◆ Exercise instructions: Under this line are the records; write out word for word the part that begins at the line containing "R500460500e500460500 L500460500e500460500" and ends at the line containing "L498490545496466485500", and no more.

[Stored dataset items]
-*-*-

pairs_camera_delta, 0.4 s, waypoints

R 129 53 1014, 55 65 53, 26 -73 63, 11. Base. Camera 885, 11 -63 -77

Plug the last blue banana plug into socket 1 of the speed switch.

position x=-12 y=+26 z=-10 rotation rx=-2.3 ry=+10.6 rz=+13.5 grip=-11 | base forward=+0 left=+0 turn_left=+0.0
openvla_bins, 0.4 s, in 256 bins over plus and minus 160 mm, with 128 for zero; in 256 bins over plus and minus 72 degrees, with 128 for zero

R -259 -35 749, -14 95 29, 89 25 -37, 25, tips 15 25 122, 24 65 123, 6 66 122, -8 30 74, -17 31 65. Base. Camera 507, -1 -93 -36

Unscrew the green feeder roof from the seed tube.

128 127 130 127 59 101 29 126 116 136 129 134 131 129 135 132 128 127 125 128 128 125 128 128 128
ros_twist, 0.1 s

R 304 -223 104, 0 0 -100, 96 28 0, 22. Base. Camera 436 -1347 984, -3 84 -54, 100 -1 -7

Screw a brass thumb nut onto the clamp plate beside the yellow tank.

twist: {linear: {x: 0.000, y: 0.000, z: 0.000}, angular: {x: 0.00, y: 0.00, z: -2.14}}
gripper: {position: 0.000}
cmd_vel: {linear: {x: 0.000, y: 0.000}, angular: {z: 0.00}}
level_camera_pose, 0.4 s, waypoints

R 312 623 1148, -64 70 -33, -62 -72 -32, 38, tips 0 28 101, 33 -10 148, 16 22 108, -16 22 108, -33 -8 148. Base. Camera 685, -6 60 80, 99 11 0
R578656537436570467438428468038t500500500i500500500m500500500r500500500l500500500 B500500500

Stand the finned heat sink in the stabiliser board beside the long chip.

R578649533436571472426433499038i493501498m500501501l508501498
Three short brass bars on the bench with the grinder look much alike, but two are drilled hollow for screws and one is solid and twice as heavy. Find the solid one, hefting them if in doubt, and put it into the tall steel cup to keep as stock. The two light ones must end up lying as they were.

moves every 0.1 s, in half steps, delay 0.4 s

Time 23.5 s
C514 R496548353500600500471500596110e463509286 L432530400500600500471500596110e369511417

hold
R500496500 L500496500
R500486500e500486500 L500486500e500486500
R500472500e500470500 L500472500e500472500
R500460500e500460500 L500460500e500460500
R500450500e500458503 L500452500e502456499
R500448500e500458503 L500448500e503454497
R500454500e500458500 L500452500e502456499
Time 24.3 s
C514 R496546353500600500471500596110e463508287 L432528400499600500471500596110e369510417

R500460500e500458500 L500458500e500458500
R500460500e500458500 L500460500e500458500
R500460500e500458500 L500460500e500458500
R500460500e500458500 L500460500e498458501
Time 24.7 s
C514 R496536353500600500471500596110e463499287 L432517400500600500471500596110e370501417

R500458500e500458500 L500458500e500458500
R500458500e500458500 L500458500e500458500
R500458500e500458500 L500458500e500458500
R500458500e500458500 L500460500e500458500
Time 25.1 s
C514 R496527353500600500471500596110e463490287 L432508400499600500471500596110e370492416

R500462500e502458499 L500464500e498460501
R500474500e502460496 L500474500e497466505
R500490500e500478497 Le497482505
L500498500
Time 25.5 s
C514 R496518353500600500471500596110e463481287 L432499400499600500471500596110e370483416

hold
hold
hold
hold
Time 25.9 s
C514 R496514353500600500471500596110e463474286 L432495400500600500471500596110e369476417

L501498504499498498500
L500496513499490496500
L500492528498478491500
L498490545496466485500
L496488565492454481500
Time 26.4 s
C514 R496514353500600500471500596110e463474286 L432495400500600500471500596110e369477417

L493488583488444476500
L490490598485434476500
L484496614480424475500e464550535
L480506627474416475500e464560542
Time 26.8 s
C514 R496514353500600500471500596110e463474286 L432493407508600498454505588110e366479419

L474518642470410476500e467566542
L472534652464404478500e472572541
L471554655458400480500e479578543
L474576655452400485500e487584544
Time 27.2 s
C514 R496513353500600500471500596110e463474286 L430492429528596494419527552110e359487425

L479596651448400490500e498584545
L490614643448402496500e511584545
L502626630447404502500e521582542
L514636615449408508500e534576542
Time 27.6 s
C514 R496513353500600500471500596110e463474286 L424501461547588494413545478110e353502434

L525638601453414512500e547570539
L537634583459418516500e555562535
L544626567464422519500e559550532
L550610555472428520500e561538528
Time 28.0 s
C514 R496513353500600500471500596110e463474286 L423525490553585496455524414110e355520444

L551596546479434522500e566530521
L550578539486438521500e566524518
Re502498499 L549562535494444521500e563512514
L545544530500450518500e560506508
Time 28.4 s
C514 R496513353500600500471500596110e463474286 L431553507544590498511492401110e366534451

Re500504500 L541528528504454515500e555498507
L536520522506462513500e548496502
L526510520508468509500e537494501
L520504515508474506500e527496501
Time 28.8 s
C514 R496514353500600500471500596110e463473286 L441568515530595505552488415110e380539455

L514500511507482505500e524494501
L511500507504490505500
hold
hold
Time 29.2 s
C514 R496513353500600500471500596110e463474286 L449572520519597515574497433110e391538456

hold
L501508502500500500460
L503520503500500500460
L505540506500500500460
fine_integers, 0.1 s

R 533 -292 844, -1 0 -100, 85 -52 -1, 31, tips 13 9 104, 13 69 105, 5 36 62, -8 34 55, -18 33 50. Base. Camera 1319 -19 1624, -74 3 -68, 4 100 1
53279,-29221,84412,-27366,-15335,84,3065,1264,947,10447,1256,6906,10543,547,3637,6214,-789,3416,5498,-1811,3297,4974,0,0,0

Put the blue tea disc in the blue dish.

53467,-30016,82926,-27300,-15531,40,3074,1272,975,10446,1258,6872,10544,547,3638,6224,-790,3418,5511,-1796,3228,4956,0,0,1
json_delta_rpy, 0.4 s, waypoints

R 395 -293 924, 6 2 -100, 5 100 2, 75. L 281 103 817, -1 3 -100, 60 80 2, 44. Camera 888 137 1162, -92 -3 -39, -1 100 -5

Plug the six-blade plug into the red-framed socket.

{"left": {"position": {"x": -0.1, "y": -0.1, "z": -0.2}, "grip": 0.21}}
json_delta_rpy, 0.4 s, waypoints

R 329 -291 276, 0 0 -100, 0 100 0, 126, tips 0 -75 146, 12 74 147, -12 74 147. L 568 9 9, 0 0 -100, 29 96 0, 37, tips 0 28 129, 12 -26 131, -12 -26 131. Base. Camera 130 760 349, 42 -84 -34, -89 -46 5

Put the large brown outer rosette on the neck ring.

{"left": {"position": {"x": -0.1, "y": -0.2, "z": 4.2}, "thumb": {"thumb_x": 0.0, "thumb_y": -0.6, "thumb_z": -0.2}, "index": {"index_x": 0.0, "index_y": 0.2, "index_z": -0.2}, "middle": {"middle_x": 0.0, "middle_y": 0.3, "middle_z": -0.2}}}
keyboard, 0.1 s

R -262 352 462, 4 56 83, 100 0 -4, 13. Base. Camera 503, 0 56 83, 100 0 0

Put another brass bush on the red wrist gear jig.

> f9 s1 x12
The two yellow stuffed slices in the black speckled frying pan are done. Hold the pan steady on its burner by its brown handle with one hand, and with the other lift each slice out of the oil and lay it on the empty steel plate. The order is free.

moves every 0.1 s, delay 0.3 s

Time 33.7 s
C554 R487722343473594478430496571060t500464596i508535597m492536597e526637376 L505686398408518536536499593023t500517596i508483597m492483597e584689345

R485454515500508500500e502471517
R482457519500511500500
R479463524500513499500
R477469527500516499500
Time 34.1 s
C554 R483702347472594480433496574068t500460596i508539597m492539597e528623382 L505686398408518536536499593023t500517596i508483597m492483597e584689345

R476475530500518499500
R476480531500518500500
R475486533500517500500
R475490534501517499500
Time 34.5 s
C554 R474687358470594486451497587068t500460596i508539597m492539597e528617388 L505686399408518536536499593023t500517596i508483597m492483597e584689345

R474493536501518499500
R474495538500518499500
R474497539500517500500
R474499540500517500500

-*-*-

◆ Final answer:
R500460500e500460500 L500460500e500460500
R500450500e500458503 L500452500e502456499
R500448500e500458503 L500448500e503454497
R500454500e500458500 L500452500e502456499
Time 24.3 s
C514 R496546353500600500471500596110e463508287 L432528400499600500471500596110e369510417

R500460500e500458500 L500458500e500458500
R500460500e500458500 L500460500e500458500
R500460500e500458500 L500460500e500458500
R500460500e500458500 L500460500e498458501
Time 24.7 s
C514 R496536353500600500471500596110e463499287 L432517400500600500471500596110e370501417

R500458500e500458500 L500458500e500458500
R500458500e500458500 L500458500e500458500
R500458500e500458500 L500458500e500458500
R500458500e500458500 L500460500e500458500
Time 25.1 s
C514 R496527353500600500471500596110e463490287 L432508400499600500471500596110e370492416

R500462500e502458499 L500464500e498460501
R500474500e502460496 L500474500e497466505
R500490500e500478497 Le497482505
L500498500
Time 25.5 s
C514 R496518353500600500471500596110e463481287 L432499400499600500471500596110e370483416

hold
hold
hold
hold
Time 25.9 s
C514 R496514353500600500471500596110e463474286 L432495400500600500471500596110e369476417

L501498504499498498500
L500496513499490496500
L500492528498478491500
L498490545496466485500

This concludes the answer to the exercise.